Forum Moderators: open

Message Too Old, No Replies

Converting from ISO-8859-1 to UTF-8

How to directly enter HTML entity reference characters?

         

directrix

11:23 am on Mar 12, 2008 (gmt 0)

10+ Year Member



I'm in the process of converting my website from ISO-8859-1 to UTF-8. I've read encyclo's excellent reference post [webmasterworld.com]. I see the ability to enter various characters directly (rather than using HTML entity references) as a big plus, but I'm puzzled as to how to actually enter them. I'm using UltraEdit on a Windows machine. How would I enter, for instance, a non-breaking space ( ) and a minus sign (−)?

[edited by: tedster at 5:05 am (utc) on Mar. 15, 2008]
[edit reason] turn off graphic smiles [/edit]

davidpbrown

12:25 pm on Mar 12, 2008 (gmt 0)

10+ Year Member



As I understand it ISO-8859-1 is a direct subset of UTF-8, in a similar way that ASCII is within ISO-8859-1. That is you create the character in the same way, just save the file as UTF-8.

The only complication I've encountered is the Byte Order Mark BOM which some editors will add, that then spoils output for the web. Check the editor you use saves without BOM and you shouldn't have a problem.

encyclo

4:54 pm on Mar 12, 2008 (gmt 0)

WebmasterWorld Senior Member 10+ Year Member



As I understand it ISO-8859-1 is a direct subset of UTF-8

Unfortunately, that's not the case - US-ASCII is a subset of UTF-8, but non-ASCII characters in ISO-8859-1 are encoded differently than in UTF-8.

I can't give specific instructions in terms of composing special characters in UltraEdit, as I don't use either that editor or indeed Windows at all. However, you should check out the table of characters available in the Accessories / System Tools directory off the Windows Start button.

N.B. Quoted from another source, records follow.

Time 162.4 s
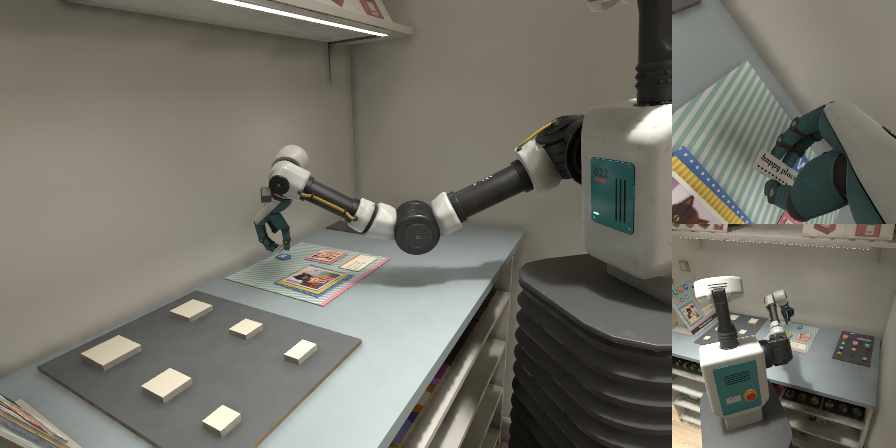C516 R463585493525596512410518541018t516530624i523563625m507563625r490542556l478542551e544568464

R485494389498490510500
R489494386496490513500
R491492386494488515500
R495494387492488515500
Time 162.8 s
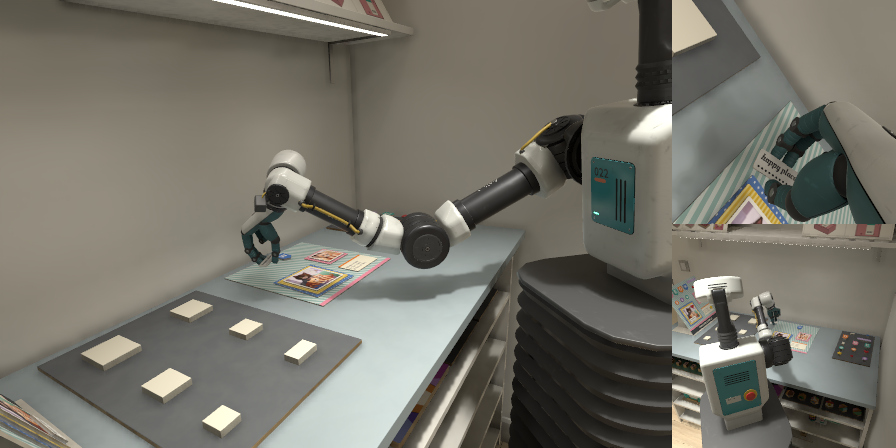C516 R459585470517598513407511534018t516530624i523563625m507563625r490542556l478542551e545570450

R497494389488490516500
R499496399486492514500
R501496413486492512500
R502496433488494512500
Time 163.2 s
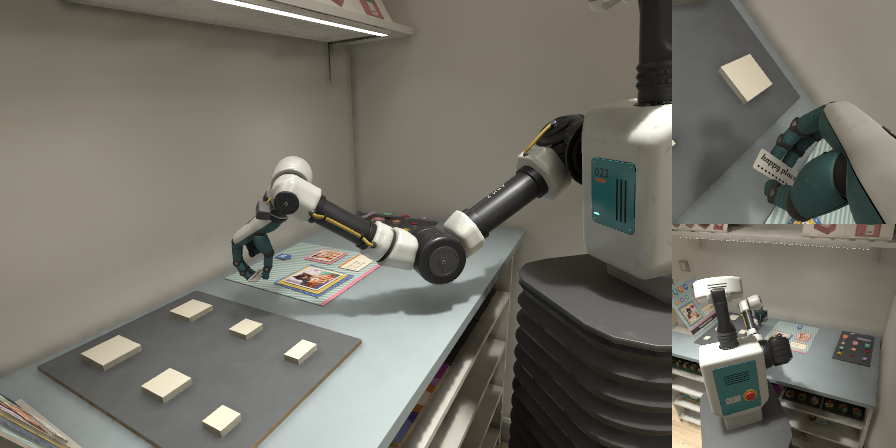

There's always going to be difficulties entering characters which are not represented on your keyboard.

davidpbrown

5:04 pm on Mar 12, 2008 (gmt 0)

10+ Year Member



or might [save-as UTF-8] do the translation without corruption of those characters?

penders

1:04 am on Mar 15, 2008 (gmt 0)

WebmasterWorld Senior Member 10+ Year Member Top Contributors Of The Month



How would I enter, for instance, a non-breaking space ( ) and a minus sign (−)?

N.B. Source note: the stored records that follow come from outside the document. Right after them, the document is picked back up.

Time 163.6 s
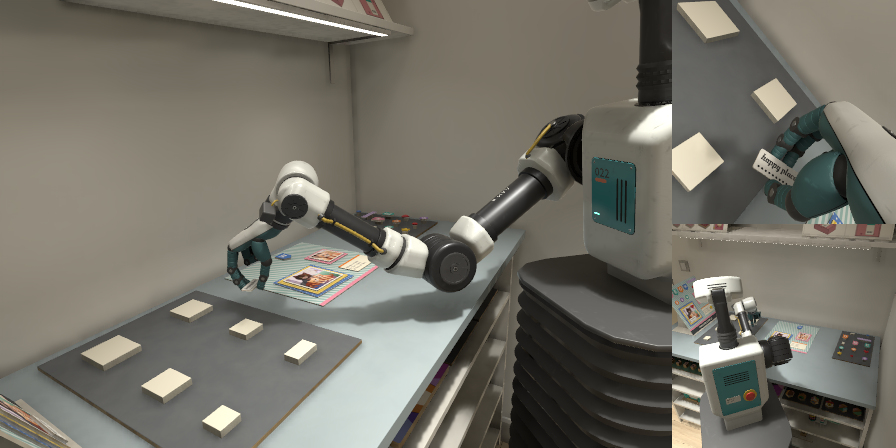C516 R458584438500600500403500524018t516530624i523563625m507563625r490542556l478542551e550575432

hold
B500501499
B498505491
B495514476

As encyclo suggests, check out Windows "Character Map". The   (numeric character reference  ) can be typed on a Windows machine by hitting Alt+0160 (as indicated in Windows 'Character Map'). However, the − (numeric character reference −) does not seem to have a direct keyboard shortcut? You can copy and paste it from the Character Map. If you need to type it a lot then perhaps save it as a macro (if your editor supports it)?

[edited by: tedster at 5:04 am (utc) on Mar. 15, 2008]
[edit reason] turn off graphic smiles [/edit]

directrix

6:11 pm on Mar 15, 2008 (gmt 0)

10+ Year Member



Thanks, everyone. I've managed to enter characters in UltraEdit directly (e.g. Alt+0160 for the non-breaking space) and using copy and paste. UltraEdit seems to have pretty good support for UTF-8 and Unicode.

I wonder what proportion of visitors will see what I intend when using the true characters in UTF-8 versus HTML entities in ISO-8859-1? Is it likely to be more? Or less? What factors affect whether the visitor will see what I intend? Operating system? Font? Browser?